The Interior decision also made it clear that the state had inappropriately addressed the tribe’s aboriginal hunting and fishing rights as well as land claims and water right. This is not only a legal violation, Washburn said, but also poses a threat to a tribe’s sovereignty. “If hunting and fishing rights and land and water rights are subject to negotiation in gaming compacts, then other rights central to tribal sovereignty will be at stake in gaming compacts.” This section “of the Compact is clearly unrelated to the operation of gaming activities, and is not permissible under IGRA. Moreover,
Secretarial approval of such as provision may violate the United States’ trust obligations to Indians, given that such aboriginal rights can be extinguished only by Congress,” Washburn said. He noted in a footnote that the highest court in the state has already recognized the Wampanoags’ aboriginal hunting and fishing rights.
The compact also impermissibly gives the state regulatory authority over several non-gaming activities including suppliers, ancillary entertainment services, ancillary non-gaming amenities, and the construction, maintenance and operation of the facility. “Congress expressly sought to prevent states from using gaming compacts to leverage power over sovereign tribes about matters unrelated to gaming. This is especially important because a tribe may be strongly tempted to agree to such terms for political expediency to obtain the state’s agreement,” Washburn wrote.
Additional issues in the compact include the state’s regulation of the tribe’s conduct of Class II gaming, measures the tribe will take to collect state taxes, limitations on how the tribe will use its net revenues and other infringements on the tribe’s right to self-governance.

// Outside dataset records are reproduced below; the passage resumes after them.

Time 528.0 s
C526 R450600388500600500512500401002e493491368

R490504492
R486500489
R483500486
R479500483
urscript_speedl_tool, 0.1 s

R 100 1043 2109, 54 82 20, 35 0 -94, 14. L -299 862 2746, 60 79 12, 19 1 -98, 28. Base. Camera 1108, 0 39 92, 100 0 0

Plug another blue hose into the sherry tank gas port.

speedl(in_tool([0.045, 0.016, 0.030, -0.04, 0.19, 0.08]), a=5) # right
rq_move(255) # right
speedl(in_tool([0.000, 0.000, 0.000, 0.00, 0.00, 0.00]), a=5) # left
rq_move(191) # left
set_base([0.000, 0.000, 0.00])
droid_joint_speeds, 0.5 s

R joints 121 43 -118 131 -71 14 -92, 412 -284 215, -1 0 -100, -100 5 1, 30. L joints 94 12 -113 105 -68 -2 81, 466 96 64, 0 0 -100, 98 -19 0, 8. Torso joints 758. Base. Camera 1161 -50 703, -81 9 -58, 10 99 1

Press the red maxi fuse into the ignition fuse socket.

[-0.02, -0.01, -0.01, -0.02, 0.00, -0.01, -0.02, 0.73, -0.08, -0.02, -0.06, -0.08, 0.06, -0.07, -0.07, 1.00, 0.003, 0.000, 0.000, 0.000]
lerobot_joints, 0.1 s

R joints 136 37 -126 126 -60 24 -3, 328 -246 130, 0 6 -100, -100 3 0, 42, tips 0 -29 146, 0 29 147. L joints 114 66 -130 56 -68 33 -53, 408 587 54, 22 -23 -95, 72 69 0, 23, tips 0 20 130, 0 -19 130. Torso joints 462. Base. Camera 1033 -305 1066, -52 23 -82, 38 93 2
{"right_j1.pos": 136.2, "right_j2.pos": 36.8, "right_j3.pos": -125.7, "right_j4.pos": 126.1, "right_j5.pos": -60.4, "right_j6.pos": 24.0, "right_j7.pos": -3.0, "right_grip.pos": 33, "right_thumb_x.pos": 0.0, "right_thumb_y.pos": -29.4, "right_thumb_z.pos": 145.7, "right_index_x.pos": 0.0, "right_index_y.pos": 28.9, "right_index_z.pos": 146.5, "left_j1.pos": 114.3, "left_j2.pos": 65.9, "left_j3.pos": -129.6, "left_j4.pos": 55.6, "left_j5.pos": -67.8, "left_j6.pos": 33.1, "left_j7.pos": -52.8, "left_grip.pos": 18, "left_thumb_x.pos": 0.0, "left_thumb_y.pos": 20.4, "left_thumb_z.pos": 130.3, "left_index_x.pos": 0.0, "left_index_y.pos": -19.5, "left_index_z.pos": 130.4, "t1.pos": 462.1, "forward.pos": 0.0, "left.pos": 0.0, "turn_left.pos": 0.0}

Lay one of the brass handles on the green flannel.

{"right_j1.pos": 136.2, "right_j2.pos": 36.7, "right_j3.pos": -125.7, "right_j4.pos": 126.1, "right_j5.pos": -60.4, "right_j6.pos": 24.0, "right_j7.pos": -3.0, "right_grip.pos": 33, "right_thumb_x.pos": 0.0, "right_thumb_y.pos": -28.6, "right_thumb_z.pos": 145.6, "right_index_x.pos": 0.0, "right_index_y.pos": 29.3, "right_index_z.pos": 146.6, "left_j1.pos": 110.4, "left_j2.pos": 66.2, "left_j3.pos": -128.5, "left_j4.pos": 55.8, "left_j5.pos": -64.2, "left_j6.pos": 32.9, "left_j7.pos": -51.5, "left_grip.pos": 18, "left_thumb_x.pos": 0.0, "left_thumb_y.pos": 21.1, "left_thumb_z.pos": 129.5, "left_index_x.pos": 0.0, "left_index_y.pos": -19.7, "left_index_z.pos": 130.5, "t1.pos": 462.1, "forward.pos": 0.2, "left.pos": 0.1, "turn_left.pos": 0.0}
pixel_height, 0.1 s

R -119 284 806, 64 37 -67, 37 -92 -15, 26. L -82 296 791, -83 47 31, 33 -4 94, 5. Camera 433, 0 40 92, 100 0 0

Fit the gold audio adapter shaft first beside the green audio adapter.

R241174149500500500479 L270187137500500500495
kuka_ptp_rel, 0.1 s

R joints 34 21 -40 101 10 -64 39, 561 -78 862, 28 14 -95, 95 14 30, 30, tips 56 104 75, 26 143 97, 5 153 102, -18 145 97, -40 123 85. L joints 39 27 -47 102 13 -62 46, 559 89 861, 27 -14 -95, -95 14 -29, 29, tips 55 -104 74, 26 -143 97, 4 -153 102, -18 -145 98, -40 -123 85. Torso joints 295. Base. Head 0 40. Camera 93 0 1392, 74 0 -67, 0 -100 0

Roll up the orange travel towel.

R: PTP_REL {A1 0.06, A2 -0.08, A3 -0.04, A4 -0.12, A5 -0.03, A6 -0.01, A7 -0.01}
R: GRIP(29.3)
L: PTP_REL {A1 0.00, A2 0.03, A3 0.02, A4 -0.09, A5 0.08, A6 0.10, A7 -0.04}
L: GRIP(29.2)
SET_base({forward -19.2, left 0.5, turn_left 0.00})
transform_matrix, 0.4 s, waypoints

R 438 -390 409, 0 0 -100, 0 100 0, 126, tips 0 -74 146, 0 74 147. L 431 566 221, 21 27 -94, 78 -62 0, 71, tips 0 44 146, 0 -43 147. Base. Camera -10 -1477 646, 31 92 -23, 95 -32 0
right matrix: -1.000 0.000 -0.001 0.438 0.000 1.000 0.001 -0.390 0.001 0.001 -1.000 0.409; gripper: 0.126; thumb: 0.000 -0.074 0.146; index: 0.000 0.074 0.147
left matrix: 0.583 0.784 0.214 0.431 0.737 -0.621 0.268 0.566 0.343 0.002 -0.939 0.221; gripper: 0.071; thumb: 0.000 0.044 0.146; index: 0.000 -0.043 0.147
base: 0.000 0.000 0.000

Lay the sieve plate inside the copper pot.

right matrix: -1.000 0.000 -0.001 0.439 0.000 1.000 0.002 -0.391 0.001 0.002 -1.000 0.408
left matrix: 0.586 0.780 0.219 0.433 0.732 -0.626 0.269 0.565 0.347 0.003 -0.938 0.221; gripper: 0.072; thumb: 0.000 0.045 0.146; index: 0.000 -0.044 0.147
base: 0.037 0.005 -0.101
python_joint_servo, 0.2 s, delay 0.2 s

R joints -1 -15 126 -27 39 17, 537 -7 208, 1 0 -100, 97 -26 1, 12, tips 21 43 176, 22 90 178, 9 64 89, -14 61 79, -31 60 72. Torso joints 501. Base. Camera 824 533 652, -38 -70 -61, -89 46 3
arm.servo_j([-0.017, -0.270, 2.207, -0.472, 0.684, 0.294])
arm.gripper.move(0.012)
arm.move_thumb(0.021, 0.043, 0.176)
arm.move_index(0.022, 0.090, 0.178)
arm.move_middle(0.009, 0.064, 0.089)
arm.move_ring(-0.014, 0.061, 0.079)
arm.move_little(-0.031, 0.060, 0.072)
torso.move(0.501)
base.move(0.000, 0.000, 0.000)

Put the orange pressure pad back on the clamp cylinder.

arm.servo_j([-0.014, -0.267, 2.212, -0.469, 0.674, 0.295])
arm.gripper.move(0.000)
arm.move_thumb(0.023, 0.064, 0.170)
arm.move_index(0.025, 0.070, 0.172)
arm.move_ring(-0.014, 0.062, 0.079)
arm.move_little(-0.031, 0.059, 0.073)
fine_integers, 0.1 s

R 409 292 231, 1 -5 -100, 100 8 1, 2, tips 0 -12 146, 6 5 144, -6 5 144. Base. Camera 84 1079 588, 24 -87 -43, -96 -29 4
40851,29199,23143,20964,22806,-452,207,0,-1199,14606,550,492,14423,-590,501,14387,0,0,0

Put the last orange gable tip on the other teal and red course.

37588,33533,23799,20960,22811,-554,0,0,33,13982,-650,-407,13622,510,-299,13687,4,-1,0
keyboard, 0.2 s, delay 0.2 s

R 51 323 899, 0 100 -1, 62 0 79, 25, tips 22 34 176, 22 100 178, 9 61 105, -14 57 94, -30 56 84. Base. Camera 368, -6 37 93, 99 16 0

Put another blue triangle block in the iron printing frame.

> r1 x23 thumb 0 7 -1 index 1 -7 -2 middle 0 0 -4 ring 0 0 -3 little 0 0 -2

Patrick posted a statement on his website in which he criticized the Interior Department for “substituting its judgment for the tribe’s.” He said the compact was “extraordinarily fair to both sides” and “recognized and respected” the tribes sovereign rights. “I believe Interior’s approach is outdated and does not adequately take into account our unique circumstances here in Massachusetts,” Patrick said. He insisted that the tribe’s “early entry” into the casino market justified the state’s 21.5 percent cut of gaming revenues. The negotiations will pick up again, Patrick said. “The Compact calls for us to resume negotiations in the face of a federal disapproval and requires legislative approval of any renegotiated compact. I remain committed to striking an appropriate balance which protects the best interests of the Commonwealth and the tribe. I believe our Compact struck that balance. We will try to do so again.”